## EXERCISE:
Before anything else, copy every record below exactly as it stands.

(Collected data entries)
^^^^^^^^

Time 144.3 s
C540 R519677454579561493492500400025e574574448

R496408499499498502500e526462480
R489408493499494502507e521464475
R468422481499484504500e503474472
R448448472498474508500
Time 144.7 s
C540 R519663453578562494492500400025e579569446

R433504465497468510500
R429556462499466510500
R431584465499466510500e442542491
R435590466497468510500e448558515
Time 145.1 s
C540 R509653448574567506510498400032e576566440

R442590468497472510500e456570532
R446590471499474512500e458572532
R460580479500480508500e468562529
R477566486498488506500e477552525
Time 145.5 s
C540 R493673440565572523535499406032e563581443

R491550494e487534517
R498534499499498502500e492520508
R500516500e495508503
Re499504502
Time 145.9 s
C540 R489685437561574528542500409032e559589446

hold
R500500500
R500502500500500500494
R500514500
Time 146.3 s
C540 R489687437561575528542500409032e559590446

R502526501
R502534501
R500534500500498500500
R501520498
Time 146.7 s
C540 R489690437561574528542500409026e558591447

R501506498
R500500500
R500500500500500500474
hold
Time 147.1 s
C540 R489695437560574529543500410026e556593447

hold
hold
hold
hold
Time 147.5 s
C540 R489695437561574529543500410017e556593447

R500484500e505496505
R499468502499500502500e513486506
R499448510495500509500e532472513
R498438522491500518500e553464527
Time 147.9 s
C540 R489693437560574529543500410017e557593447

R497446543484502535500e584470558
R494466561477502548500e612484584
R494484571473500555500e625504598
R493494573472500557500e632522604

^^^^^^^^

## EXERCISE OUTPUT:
Time 144.3 s
C540 R519677454579561493492500400025e574574448

R496408499499498502500e526462480
R489408493499494502507e521464475
R468422481499484504500e503474472
R448448472498474508500
Time 144.7 s
C540 R519663453578562494492500400025e579569446

R433504465497468510500
R429556462499466510500
R431584465499466510500e442542491
R435590466497468510500e448558515
Time 145.1 s
C540 R509653448574567506510498400032e576566440

R442590468497472510500e456570532
R446590471499474512500e458572532
R460580479500480508500e468562529
R477566486498488506500e477552525
Time 145.5 s
C540 R493673440565572523535499406032e563581443

R491550494e487534517
R498534499499498502500e492520508
R500516500e495508503
Re499504502
Time 145.9 s
C540 R489685437561574528542500409032e559589446

hold
R500500500
R500502500500500500494
R500514500
Time 146.3 s
C540 R489687437561575528542500409032e559590446

R502526501
R502534501
R500534500500498500500
R501520498
Time 146.7 s
C540 R489690437561574528542500409026e558591447

R501506498
R500500500
R500500500500500500474
hold
Time 147.1 s
C540 R489695437560574529543500410026e556593447

hold
hold
hold
hold
Time 147.5 s
C540 R489695437561574529543500410017e556593447

R500484500e505496505
R499468502499500502500e513486506
R499448510495500509500e532472513
R498438522491500518500e553464527
Time 147.9 s
C540 R489693437560574529543500410017e557593447

R497446543484502535500e584470558
R494466561477502548500e612484584
R494484571473500555500e625504598
R493494573472500557500e632522604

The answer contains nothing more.